I looked around and couldn't find anything that fits this question so I'm posting it here.
This is difficult for me because I am not good at math. I'm sure you hear that often in newbies' posts, but I'm seriously bad. I can get basic arithmetic wrong with an abaccus. If math were a video game I would die on the title screen. If math is poetry I'm a Vogon. You get the idea.
So it has taken a LOT of work for me even to get to the point where I can explain it as well as I am about to, and I don't even know if I'm using the right terminology here besidse. But I'm trying to figure out a formula (logorithm? algorithm?) for determining the number of possible combinations for an "object" with 20 different "elements". Note, this is not a question about permutations because it is possible for any number of the elements to be present, and they will always be in the same order.

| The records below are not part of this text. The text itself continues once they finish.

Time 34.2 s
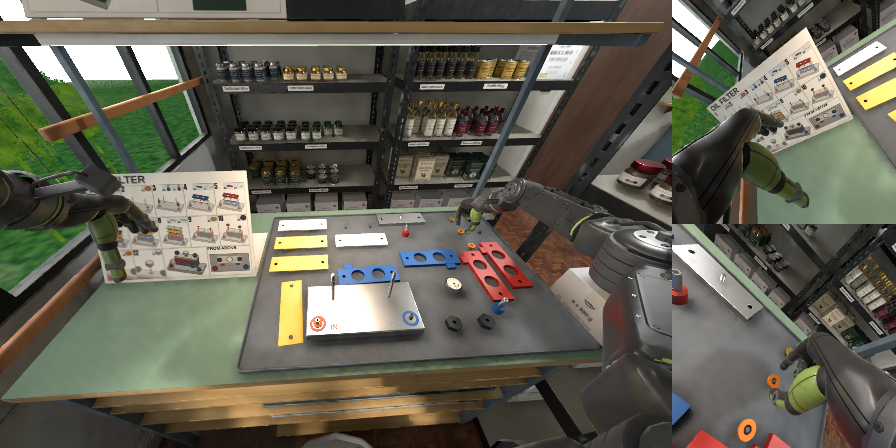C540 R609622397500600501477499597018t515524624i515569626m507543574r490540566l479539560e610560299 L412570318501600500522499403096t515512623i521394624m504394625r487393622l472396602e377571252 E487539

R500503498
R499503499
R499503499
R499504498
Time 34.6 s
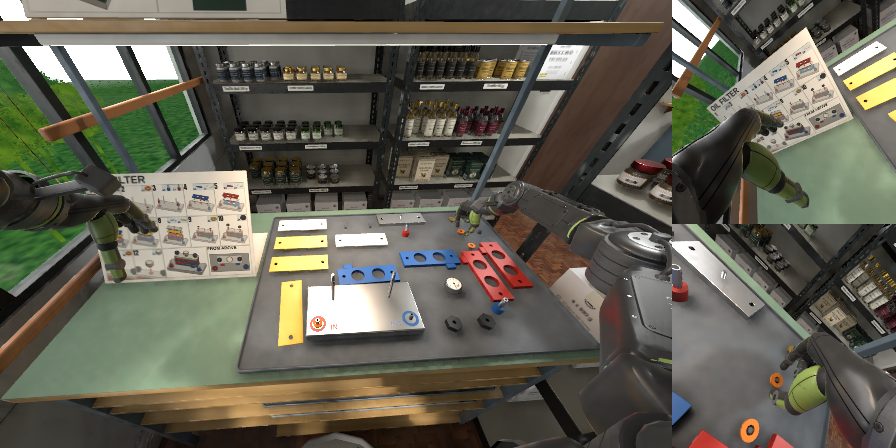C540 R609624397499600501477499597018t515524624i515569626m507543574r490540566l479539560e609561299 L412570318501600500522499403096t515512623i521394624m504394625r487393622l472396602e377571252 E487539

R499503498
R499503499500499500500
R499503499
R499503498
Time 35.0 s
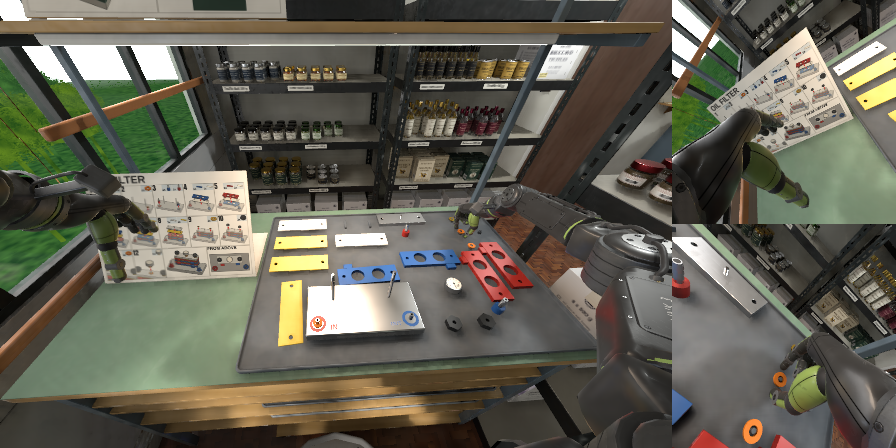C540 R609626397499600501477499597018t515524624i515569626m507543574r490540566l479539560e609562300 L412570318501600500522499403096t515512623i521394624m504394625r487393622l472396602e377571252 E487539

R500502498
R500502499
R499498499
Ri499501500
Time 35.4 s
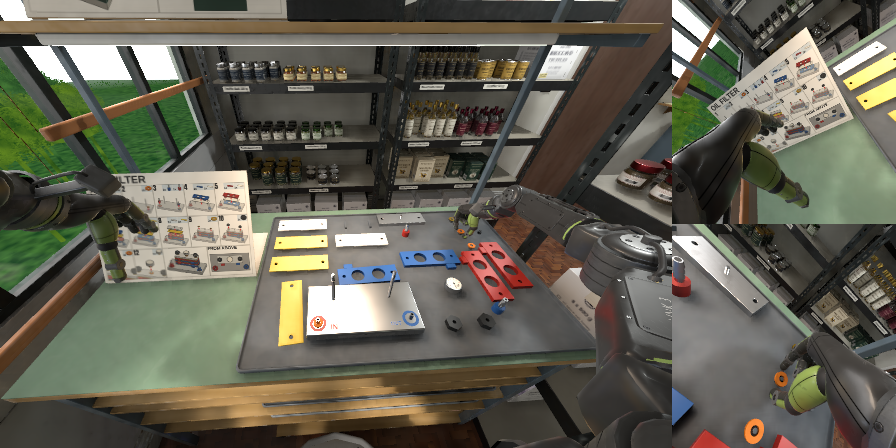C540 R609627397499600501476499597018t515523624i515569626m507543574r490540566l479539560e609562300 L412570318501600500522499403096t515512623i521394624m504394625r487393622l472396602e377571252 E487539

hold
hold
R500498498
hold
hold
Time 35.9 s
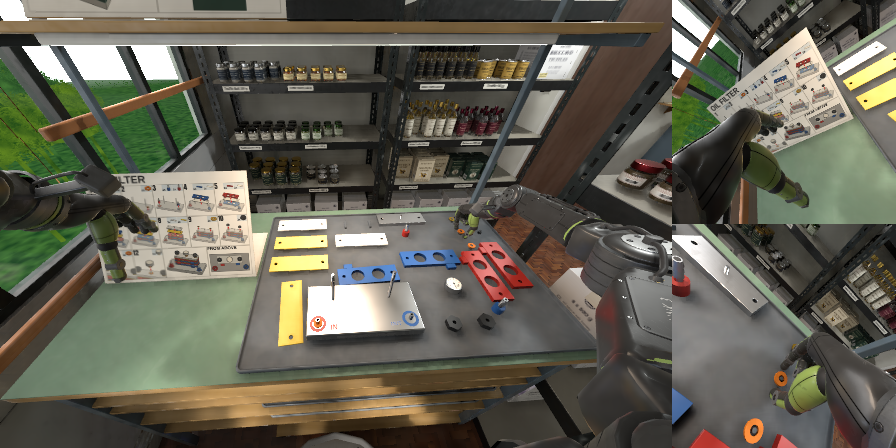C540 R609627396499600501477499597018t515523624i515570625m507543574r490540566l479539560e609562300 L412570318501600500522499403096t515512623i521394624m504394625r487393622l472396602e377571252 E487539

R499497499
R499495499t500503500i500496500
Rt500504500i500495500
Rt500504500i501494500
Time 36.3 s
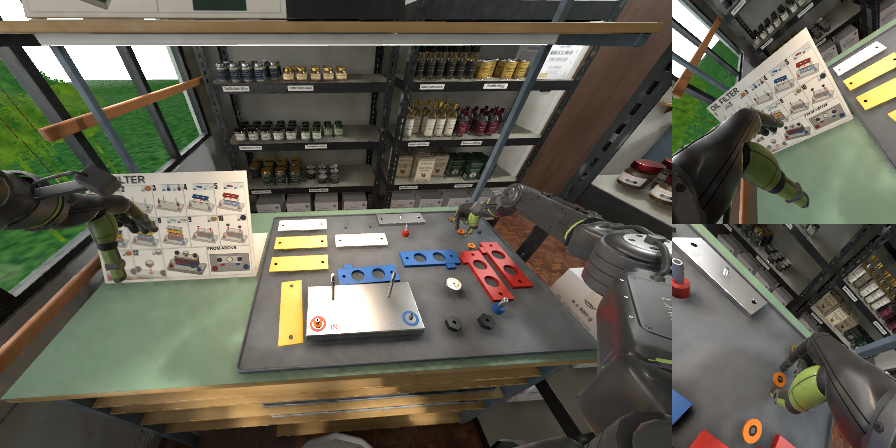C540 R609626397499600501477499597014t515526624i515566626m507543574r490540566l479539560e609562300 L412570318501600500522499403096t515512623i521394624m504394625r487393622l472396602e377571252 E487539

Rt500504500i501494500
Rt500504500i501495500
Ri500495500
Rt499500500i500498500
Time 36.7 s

So for each number of elements present there will be a certain number of possible combinations.
If the elements were to be represented by the letters A through T:
The first possible combination has zero elements present, so only one possible combination with that number.
The second has one element present, with 20 possible results; one for each element. A, B, C, D, E, F, G, H, I, J, K, L, M, N, O, P, Q, R, S, T.
The third has two elements present, and here's where it starts to get tricky for me. Possible combinations look like this:
AB, AC, AD, AE, AF, AG, et cetera through AT.
BC, BD, BE, BF, BG, BH through BT.
So the first set, the one including A, has 19 combinations. The second has 18. Then I presume, the third (excluding A and B) would have 17, the fourth (excluding A, B, and C) would have 16, down to the last possible combination with two elements, excluding all the elements besides S and T.
Then we get to three element combinations:
ABC, ABD, ABE... 18 combinations
ACD, ACE, ACF... 17 combinations
ADE, ADF, ADG... 16 combinations
and the number of combinations restarts minus one once A has been excluded:
BCD, BCE, BCF... 17 combinations
BDE, BDF, BDG... 16 combinations
BEF, BEG, BEH... 18 combinations
Down to RST, which of course has only one combination.
Now, I could do this the long way and just count all the different combinations, but obviously that would be a lot of work. I know there must be a kind of shortcut, but I can't figure it out. For one thing I couldn't express it even if I could grasp it, but the real problem is that the system I have outlined to this point STOPS WORKING sometime before the end. Because obviously there is only ONE possible combination for all 20 elements: ABCDEFGHIJKLMNOPQRST.
So what am I missing here? Is there a point at which the process reverses itself? Because I can't think through enough steps to find that point. (I'm also bad at chess, for that reason.)
So what is the "shortcut", if there is one? And what would be the proper or formal way to express it?